HM Treasury, the Bank of England and the FCA are reminding the crypto sector of their responsibilities under the sanctions regime

On 11 March 2022 HM Treasury published a a reminder UK financial services firms, including the crypto-asset sector, to ensure they play their part in complying with the sanctions.

It is reiterated that financial sanctions do not distinguish between crypto-assets and other assets; reminds companies to be cautious about trying to avoid sanctions; and to assess whether they are dealing with a registered VASP or not.

It also reminds crypto asset companies to update or review their existing systems and controls, including:

• updating business-wide and customer risk assessments to take into account changes in the nature and type of sanctions measures;
• ensuring that client onboarding and due diligence processes identify clients using corporate vehicles to disguise the ownership or source of funds;
• ensuring that clients and their transactions are checked against the relevant updated sanctions lists and that effective re-vetting is in place to identify activities that may indicate a breach of sanctions;
• identifying activities that are inconsistent with the user’s profile or otherwise suspicious and ensuring that they are promptly reported to a designated official for timely consideration;
• ensuring that where blockchain analytics solutions are deployed, compliance teams understand how these capabilities can best be used to identify transactions associated with higher risk wallet addresses; and
• engaging in public-private partnerships and private-private partnerships to gather insights into the latest typologies and additional controls that may be relevant and share their own examples of best practice.

In addition, it lists some red flag indicators that should be taken into context (ie, considered with other red flag indicators or contextual information):

• “a customer who is a resident of or transacts in or from a jurisdiction that is subject to sanctions, or that is on the UK’s list of high-risk third countries for the purposes of combating money laundering and terrorist financing, or any jurisdiction that you have identified as posing an increased risk from illegal financial activities

• transactions to or from a wallet address associated with a sanctioned entity, or a wallet address otherwise considered high risk, based on transaction history or associated addresses, or other factors

• transactions involving cryptoasset exchanges or custodian wallet providers known to have poor due diligence procedures or otherwise considered high risk

• using tools designed to disguise the customer’s location (e.g.
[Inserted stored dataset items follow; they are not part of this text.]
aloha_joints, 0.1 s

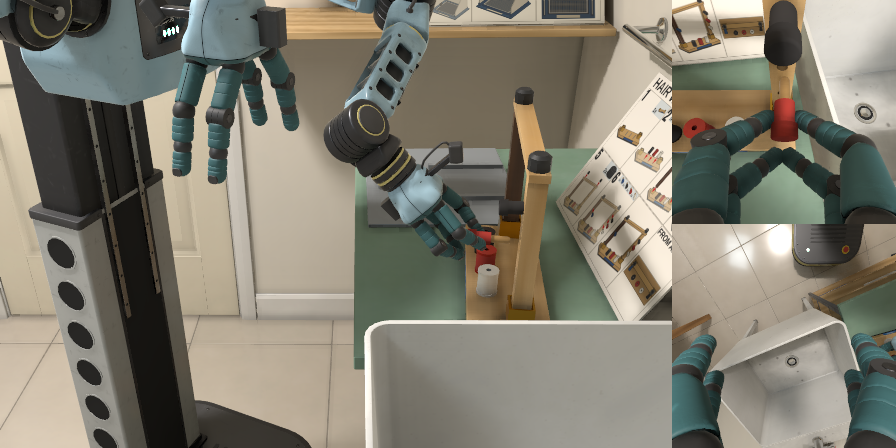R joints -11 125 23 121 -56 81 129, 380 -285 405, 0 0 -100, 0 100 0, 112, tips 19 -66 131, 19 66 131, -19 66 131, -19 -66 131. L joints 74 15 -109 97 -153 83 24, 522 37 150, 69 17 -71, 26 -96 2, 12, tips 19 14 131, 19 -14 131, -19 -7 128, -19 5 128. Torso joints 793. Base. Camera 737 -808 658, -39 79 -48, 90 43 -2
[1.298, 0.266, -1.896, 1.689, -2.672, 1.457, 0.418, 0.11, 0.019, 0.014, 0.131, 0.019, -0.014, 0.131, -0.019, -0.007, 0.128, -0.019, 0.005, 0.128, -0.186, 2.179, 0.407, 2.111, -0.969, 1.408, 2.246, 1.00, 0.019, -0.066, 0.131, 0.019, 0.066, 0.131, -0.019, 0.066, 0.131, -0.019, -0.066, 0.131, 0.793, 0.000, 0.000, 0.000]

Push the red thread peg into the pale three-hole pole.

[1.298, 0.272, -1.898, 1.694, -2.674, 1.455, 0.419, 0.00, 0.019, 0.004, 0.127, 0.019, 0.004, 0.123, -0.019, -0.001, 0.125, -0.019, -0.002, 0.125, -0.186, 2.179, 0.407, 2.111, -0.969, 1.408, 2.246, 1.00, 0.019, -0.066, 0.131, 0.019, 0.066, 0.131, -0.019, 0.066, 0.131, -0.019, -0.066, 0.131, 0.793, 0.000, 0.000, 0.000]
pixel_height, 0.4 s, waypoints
IP address connected to a virtual private network or proxy) or the source of cryptoassets (e.g. mixers and mixers)

• other indicators that are usually associated with money laundering in a broader sense. In both situations, the goal of the illegal actor is to make the illegal transaction appear legitimate”.

Firms that also operate in the US should be aware of the red flags issued by FinCEN earlier this month, which we summarize here.

While FinCEN’s update is aimed at US crypto firms, all firms involved in cryptoassets may want to consider it to help assess their risk of sanctions.